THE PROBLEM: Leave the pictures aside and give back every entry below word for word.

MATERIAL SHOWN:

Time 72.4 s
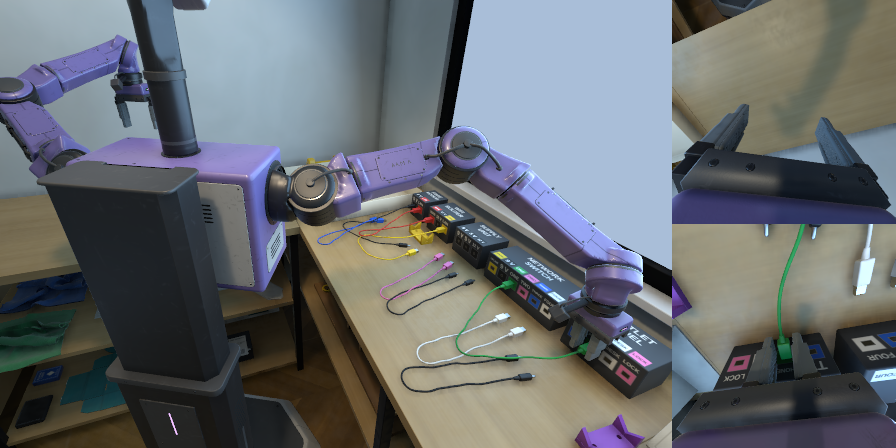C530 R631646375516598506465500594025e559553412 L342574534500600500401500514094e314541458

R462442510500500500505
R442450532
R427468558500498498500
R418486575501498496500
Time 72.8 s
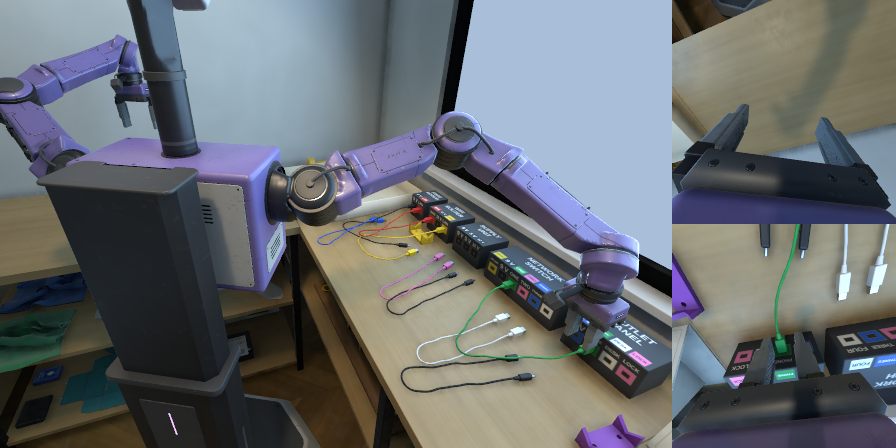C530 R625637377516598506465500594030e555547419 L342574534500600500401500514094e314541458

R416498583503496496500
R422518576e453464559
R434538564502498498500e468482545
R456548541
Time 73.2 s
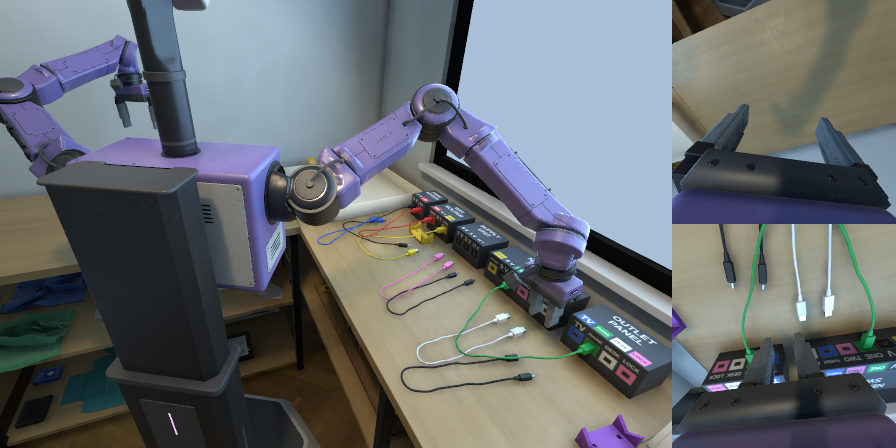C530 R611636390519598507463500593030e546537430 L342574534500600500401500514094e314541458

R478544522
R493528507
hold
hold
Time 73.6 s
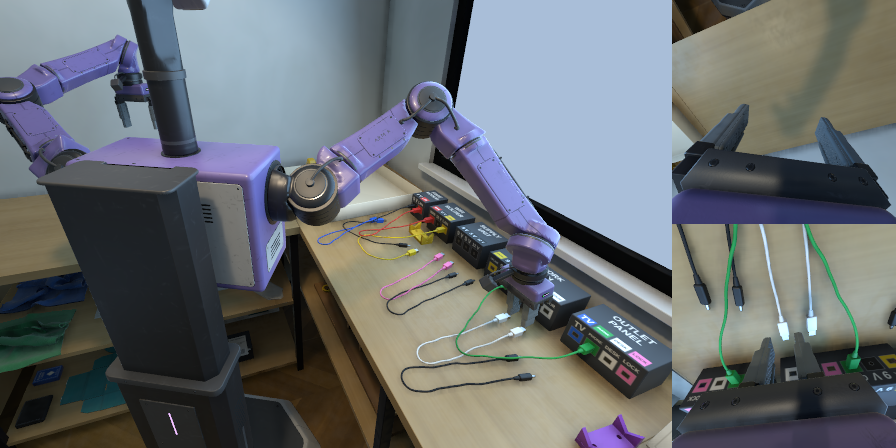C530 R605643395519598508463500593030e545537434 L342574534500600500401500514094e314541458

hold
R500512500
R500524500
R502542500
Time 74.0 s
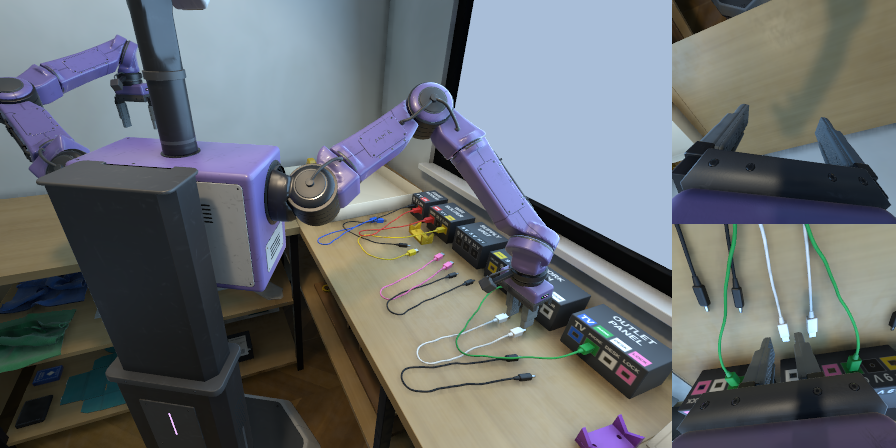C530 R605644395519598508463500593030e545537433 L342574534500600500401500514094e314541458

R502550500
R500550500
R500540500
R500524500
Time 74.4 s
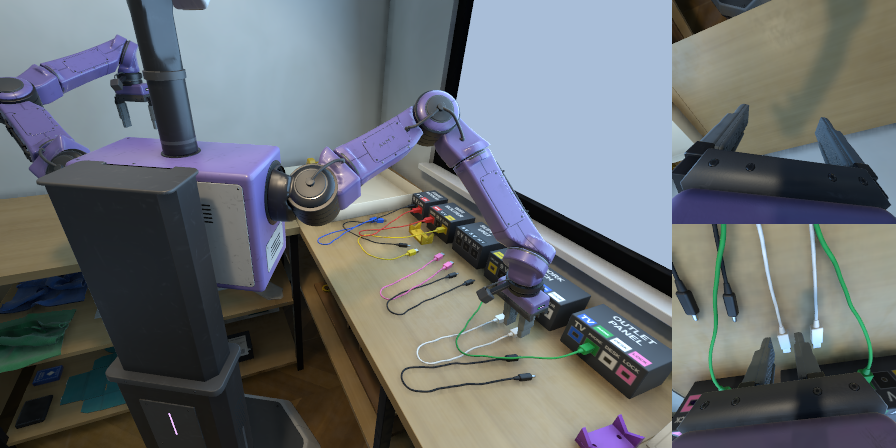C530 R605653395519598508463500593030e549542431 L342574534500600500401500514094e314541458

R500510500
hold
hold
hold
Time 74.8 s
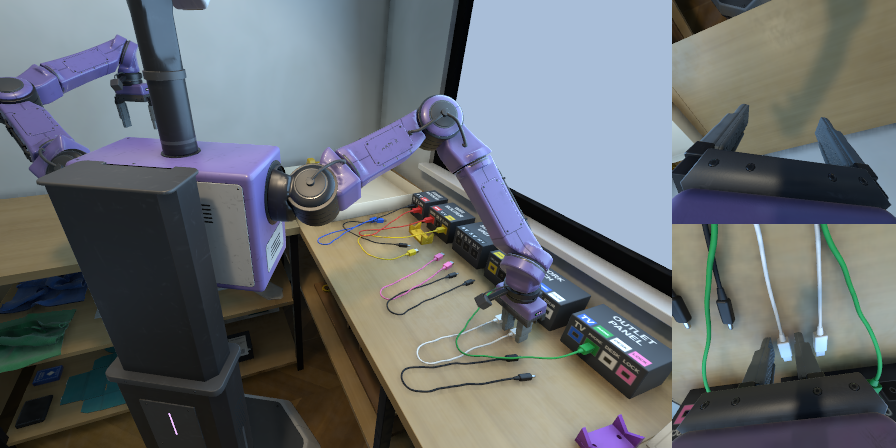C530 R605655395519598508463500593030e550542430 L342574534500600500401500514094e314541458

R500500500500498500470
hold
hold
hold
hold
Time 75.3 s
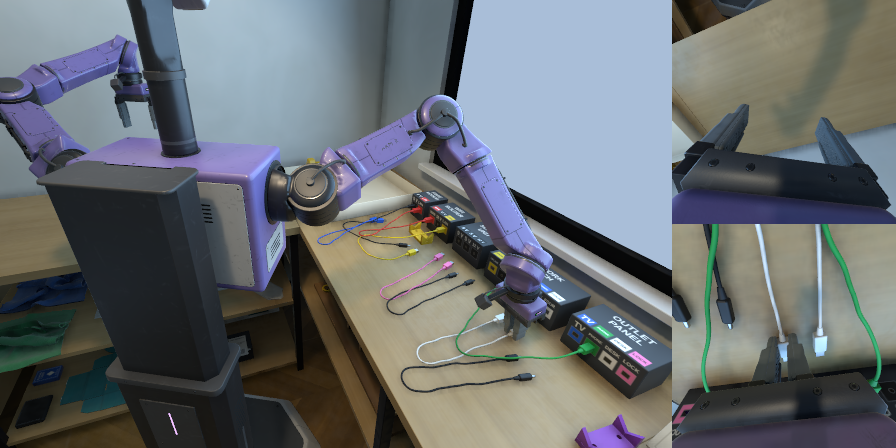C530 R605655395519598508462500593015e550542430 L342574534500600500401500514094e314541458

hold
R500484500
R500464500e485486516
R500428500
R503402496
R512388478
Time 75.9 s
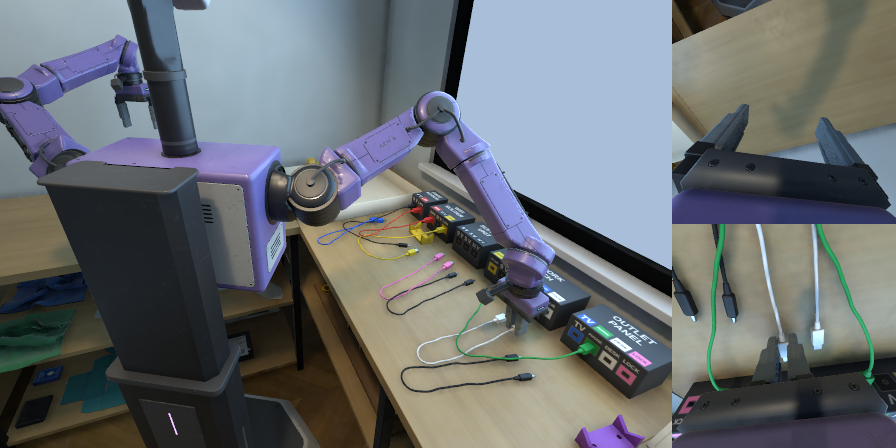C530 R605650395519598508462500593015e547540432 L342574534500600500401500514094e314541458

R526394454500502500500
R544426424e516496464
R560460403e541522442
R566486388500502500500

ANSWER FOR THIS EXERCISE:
Time 72.4 s
C530 R631646375516598506465500594025e559553412 L342574534500600500401500514094e314541458

R462442510500500500505
R442450532
R427468558500498498500
R418486575501498496500
Time 72.8 s
C530 R625637377516598506465500594030e555547419 L342574534500600500401500514094e314541458

R416498583503496496500
R422518576e453464559
R434538564502498498500e468482545
R456548541
Time 73.2 s
C530 R611636390519598507463500593030e546537430 L342574534500600500401500514094e314541458

R478544522
R493528507
hold
hold
Time 73.6 s
C530 R605643395519598508463500593030e545537434 L342574534500600500401500514094e314541458

hold
R500512500
R500524500
R502542500
Time 74.0 s
C530 R605644395519598508463500593030e545537433 L342574534500600500401500514094e314541458

R502550500
R500550500
R500540500
R500524500
Time 74.4 s
C530 R605653395519598508463500593030e549542431 L342574534500600500401500514094e314541458

R500510500
hold
hold
hold
Time 74.8 s
C530 R605655395519598508463500593030e550542430 L342574534500600500401500514094e314541458

R500500500500498500470
hold
hold
hold
hold
Time 75.3 s
C530 R605655395519598508462500593015e550542430 L342574534500600500401500514094e314541458

hold
R500484500
R500464500e485486516
R500428500
R503402496
R512388478
Time 75.9 s
C530 R605650395519598508462500593015e547540432 L342574534500600500401500514094e314541458

R526394454500502500500
R544426424e516496464
R560460403e541522442
R566486388500502500500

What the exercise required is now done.